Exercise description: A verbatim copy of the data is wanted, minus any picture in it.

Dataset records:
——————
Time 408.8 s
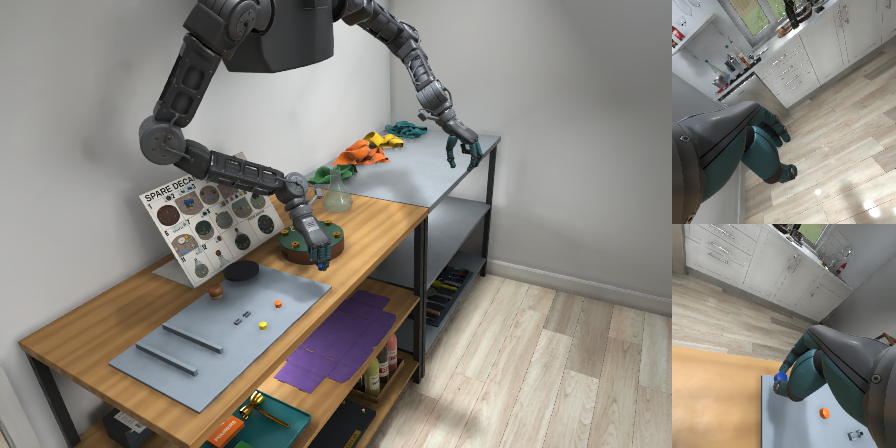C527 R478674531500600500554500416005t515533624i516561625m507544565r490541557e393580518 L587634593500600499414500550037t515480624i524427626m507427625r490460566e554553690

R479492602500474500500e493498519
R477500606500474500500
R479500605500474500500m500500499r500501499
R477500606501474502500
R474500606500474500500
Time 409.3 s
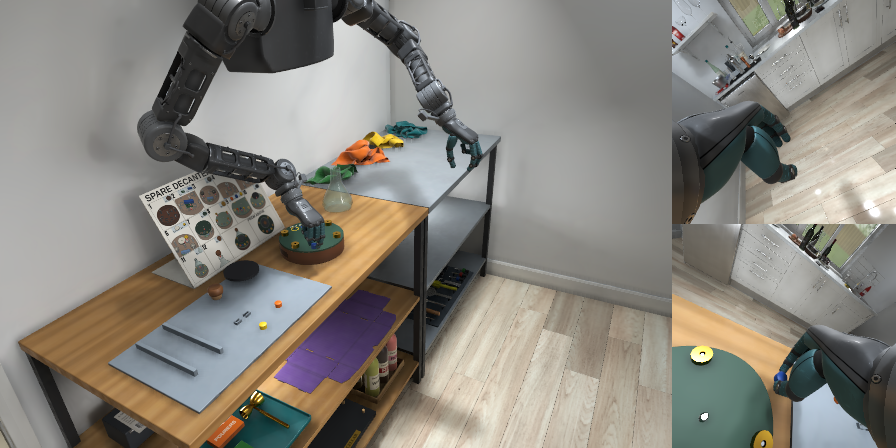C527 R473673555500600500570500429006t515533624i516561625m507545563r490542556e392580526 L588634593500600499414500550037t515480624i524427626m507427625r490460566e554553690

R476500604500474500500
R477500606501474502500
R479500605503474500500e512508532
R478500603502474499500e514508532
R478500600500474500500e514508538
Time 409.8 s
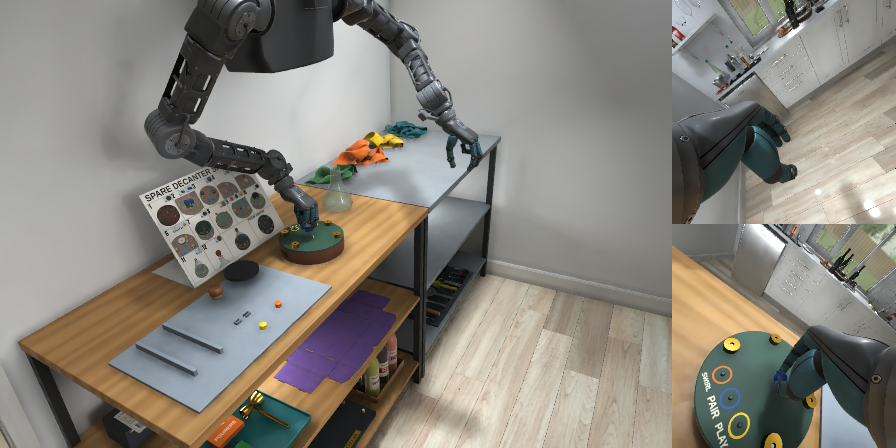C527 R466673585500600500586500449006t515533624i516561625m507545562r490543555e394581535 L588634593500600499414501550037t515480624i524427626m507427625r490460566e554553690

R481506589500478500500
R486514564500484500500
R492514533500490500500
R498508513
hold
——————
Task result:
Time 408.8 s
C527 R478674531500600500554500416005t515533624i516561625m507544565r490541557e393580518 L587634593500600499414500550037t515480624i524427626m507427625r490460566e554553690

R479492602500474500500e493498519
R477500606500474500500
R479500605500474500500m500500499r500501499
R477500606501474502500
R474500606500474500500
Time 409.3 s
C527 R473673555500600500570500429006t515533624i516561625m507545563r490542556e392580526 L588634593500600499414500550037t515480624i524427626m507427625r490460566e554553690

R476500604500474500500
R477500606501474502500
R479500605503474500500e512508532
R478500603502474499500e514508532
R478500600500474500500e514508538
Time 409.8 s
C527 R466673585500600500586500449006t515533624i516561625m507545562r490543555e394581535 L588634593500600499414501550037t515480624i524427626m507427625r490460566e554553690

R481506589500478500500
R486514564500484500500
R492514533500490500500
R498508513
hold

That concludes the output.